Sitting in on some undergraduate composition lectured this year, using it as a chance to brush up on some things I was never formally taught. This is particularly beneficial to my knowledge of acoustic contemporary composition (as opposed to the electroacoustic side of things). Yesturday I sat in on a lecture on Maxwell Davies’ use of Magic Square number patterns in Ave Maris Stella (1975; chamber ensemble). I wrote a little python script to generate any odd-order sized square (n), and a the values with modulo wrap (where modulo = n):

# MAGIC SQUARES CALCULATOR
# solves magic square for odd-ordered grid sizes
# owmtxy 17/10/2012
# for python v.2.6.6

n = int(input("Enter (odd) order size (n): "))
square = []
def calculateSquare(row,col):
val = n*((row+col-1+(n/2))%n) + ((row + (2*col)-2)%n)+1;
return val

#Create Array
print "Magic",n,"*",n,"Square Array:"
for i in range(n):
for j in range(n):
square.append(calculateSquare(i+1,j+1))

# Print array in a nice n*n grid
for k in range(n):
print square[k*n:(k*n)+n]

print "n Modulo",n,"Array:

#Create Array of modulo values
modSquare = []

for i in range(n):
for j in range(n):
modulo = (calculateSquare(i+1,j+1)%n)
modSquare.append(modulo)

# Print array in a nice n*n grid
for k in range(n):
print modSquare[k*n:(k*n)+n]

To model Maxwell Davies’ use somewhat, a regular n x n grid is drawn up, and a melody of length n is written to the top row of the grid. Each row is then transposed (using the interval of that top-line melody), the pitch of cell i comes from cell i-(n-1). In a 7×7 grid, the starting pitch of the second row (cell 8), comes from cell 2. Our magic square layout is then used to re-map these cells into a new order, giving us a magic square of pitch classes.
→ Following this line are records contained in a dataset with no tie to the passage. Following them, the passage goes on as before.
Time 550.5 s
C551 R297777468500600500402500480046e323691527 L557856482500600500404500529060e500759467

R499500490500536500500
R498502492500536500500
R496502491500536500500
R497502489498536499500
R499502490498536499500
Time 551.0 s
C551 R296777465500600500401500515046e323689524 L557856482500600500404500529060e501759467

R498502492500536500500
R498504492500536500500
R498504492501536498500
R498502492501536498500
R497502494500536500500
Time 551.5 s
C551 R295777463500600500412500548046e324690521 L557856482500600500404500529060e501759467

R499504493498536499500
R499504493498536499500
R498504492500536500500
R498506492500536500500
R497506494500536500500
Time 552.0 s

My plan is to use this grid in conjunction with some form of cellular automata to select or ‘activate’ cells of the magic square.

Tendency Masks & Vector-Based Amplitude Panning [Max/MSP]
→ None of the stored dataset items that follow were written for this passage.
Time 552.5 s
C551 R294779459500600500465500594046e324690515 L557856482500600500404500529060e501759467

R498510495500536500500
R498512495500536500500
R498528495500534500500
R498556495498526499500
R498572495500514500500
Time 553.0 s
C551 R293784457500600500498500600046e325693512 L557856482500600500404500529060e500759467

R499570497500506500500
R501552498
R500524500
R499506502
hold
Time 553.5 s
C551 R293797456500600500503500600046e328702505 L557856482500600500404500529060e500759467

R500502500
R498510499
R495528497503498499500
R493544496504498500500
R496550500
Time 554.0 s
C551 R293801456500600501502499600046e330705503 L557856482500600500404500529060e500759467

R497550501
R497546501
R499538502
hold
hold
Been thinking a bit about Koenig’s ‘Tendency Masks’ since reading more about them in Robert Rowe’s Machine Musicianship the other day. As a distribution method, they seem perhaps too random and arbitrary for generating or controlling pitch parameters (unless we’re talking grain pitch, or other techniques that benefit a more sporadic distribution?) To me, part of the interest in tendency masks lays in their gestural nature, and the possibility to relate this to other gestural behaviours. The patch here is a simple realisation of a tendency mask in Max, controlling some basic MIDI notes and [cycle], hooked up to Ville Pulke‘s vector-based amplitude panning object, [vbap] (just a 2D version at the moment, elevation not hooked up).

This demo is setup as a quadrophonic array using the [vbap]. In this setting, a narrower mask limits our signal to a single speaker location, whilst opening the mask up allows signal to move throughout the array more. Control of the system thereby comes from gesturally navigating narrower bands between speakers, and opening masks up to make full use of the array.
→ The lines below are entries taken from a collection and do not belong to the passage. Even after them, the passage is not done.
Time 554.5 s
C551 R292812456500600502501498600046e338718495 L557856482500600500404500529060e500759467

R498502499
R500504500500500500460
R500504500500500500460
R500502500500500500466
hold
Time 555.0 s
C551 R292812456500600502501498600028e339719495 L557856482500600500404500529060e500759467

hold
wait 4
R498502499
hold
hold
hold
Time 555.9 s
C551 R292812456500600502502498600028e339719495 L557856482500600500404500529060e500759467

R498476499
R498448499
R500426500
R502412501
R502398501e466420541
A nice little addition to the tendency mask outlined in Rowe (p.208) is the ability to control density as a separate breakpoint function, thereby changing over time (rather than even throughout). At the moment, my implementation of this is a little shaky at best (controlling the frequency of a [qmetro] object), but the result is there and gives a nice effect. Next steps with this include hooking up the [vbap]’s ‘elevation’ argument, cleaning up the mask density control, and linking it to loudspeaker spreading parameters.

Thanks to Chris Dobrain at the cycling74 forums for his advice on implementing the masks with [function].